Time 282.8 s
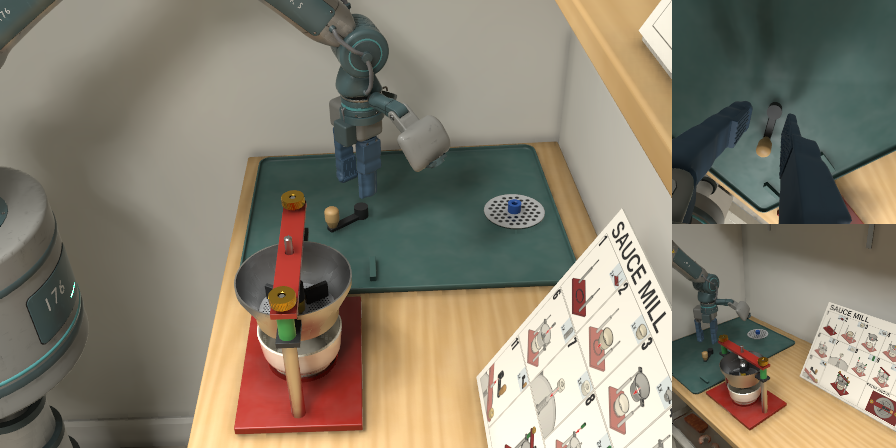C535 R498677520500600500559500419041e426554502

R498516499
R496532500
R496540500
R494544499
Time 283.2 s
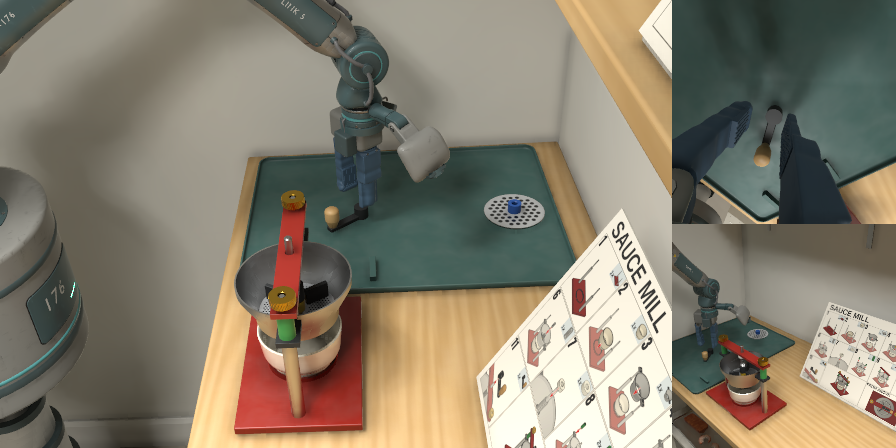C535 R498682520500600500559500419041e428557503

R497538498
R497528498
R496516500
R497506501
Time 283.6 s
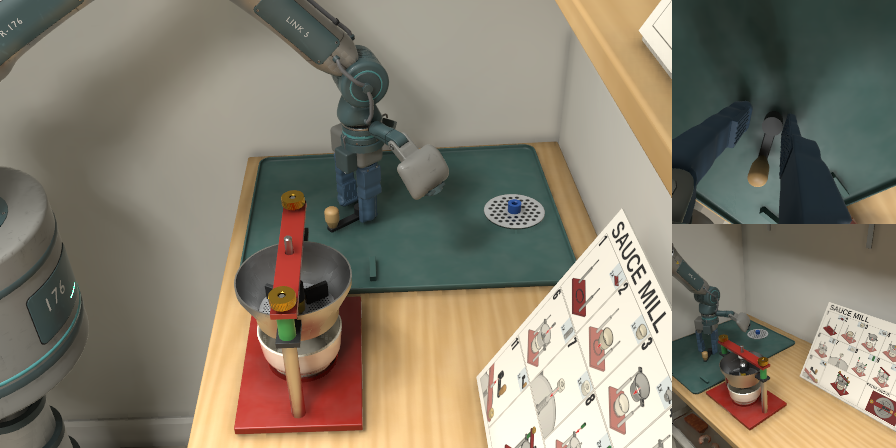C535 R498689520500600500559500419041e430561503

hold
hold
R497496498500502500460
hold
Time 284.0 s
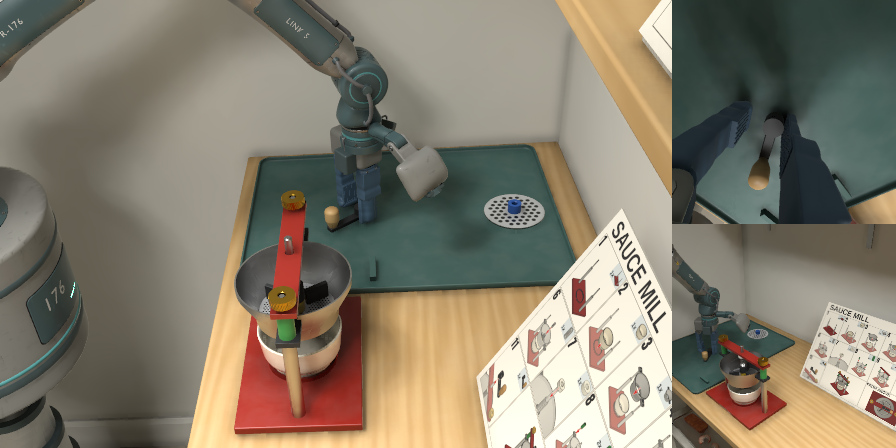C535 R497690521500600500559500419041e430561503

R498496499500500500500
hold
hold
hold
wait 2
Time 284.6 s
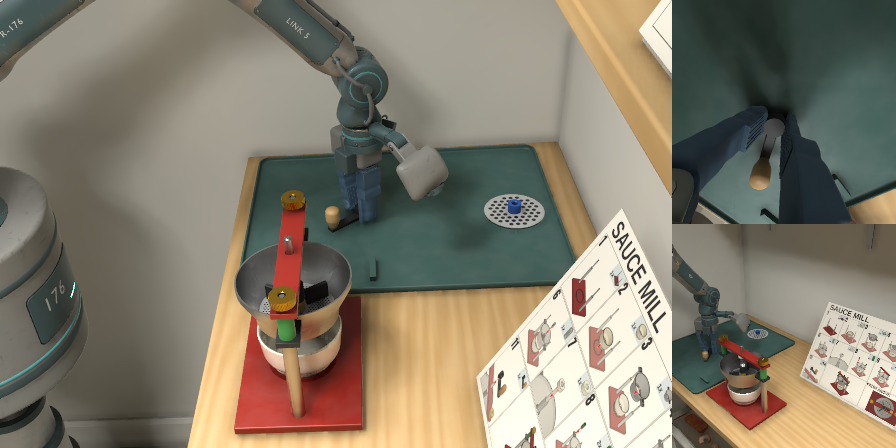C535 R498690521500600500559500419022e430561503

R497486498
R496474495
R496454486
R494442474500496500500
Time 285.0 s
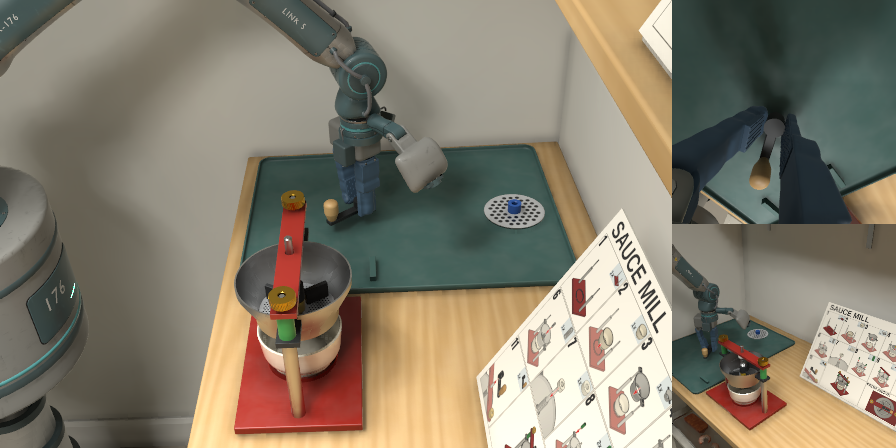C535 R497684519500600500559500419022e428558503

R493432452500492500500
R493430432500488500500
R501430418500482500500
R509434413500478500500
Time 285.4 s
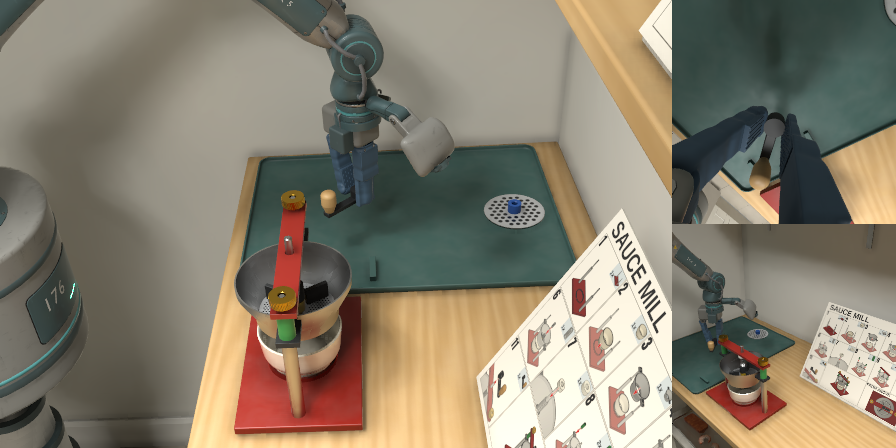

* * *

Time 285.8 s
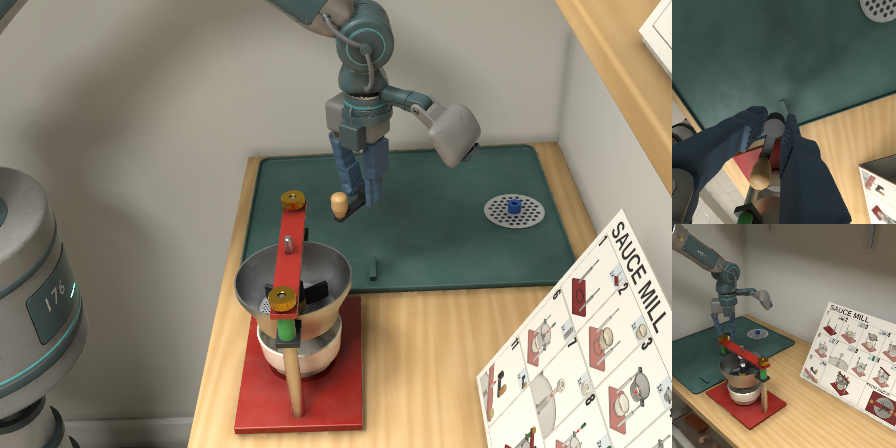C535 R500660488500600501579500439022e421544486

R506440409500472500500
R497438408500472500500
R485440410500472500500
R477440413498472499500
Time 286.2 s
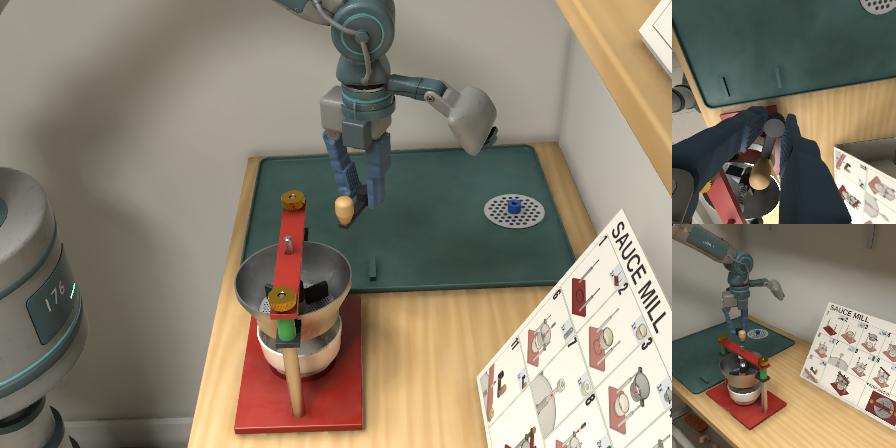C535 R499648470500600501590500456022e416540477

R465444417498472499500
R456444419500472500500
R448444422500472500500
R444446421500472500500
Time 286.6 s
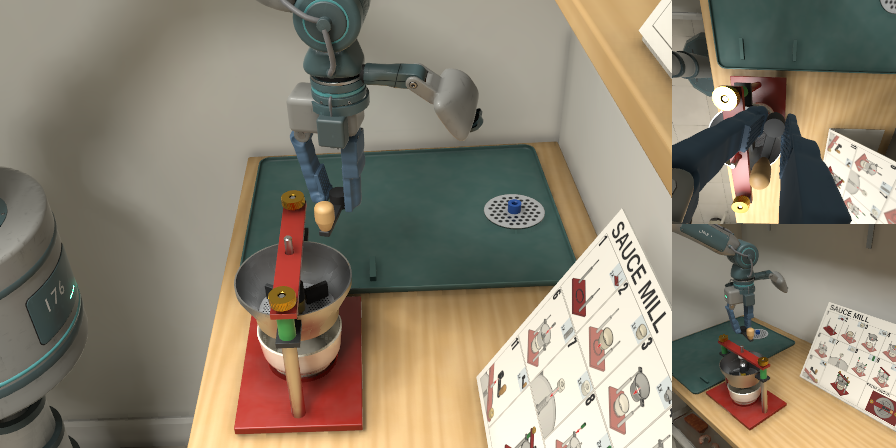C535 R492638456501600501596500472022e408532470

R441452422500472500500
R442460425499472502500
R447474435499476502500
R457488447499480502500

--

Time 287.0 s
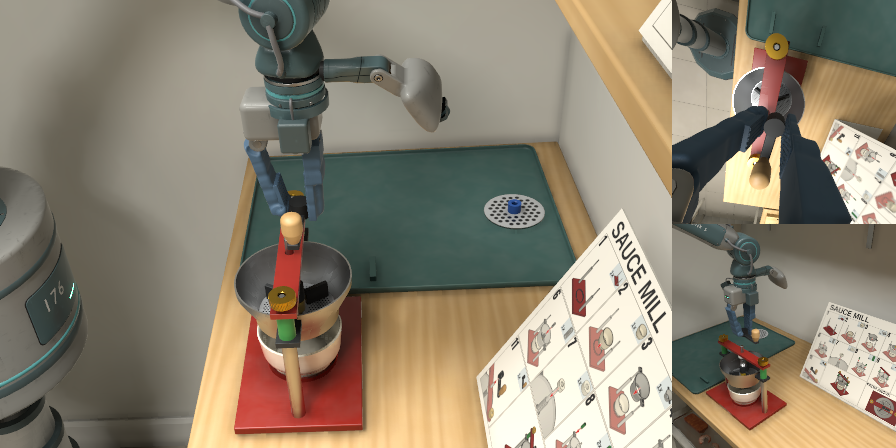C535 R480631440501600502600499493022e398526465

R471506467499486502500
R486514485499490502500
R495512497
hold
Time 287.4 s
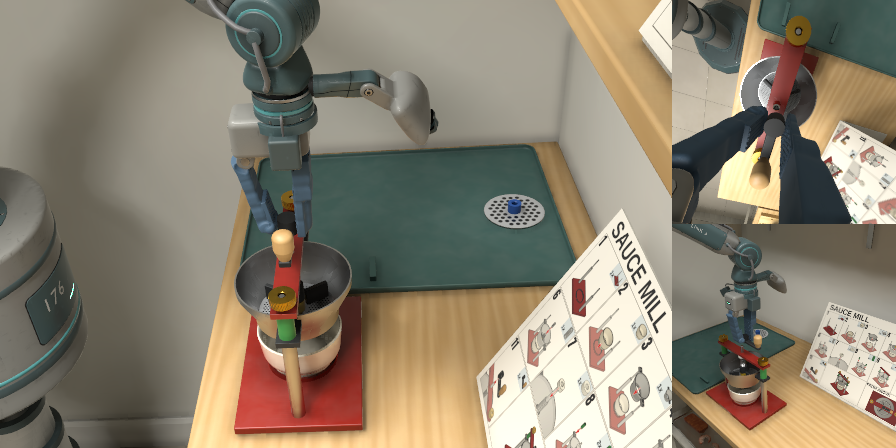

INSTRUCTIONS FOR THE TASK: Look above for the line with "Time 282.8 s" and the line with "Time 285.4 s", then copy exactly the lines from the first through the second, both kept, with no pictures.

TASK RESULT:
Time 282.8 s
C535 R498677520500600500559500419041e426554502

R498516499
R496532500
R496540500
R494544499
Time 283.2 s
C535 R498682520500600500559500419041e428557503

R497538498
R497528498
R496516500
R497506501
Time 283.6 s
C535 R498689520500600500559500419041e430561503

hold
hold
R497496498500502500460
hold
Time 284.0 s
C535 R497690521500600500559500419041e430561503

R498496499500500500500
hold
hold
hold
wait 2
Time 284.6 s
C535 R498690521500600500559500419022e430561503

R497486498
R496474495
R496454486
R494442474500496500500
Time 285.0 s
C535 R497684519500600500559500419022e428558503

R493432452500492500500
R493430432500488500500
R501430418500482500500
R509434413500478500500
Time 285.4 s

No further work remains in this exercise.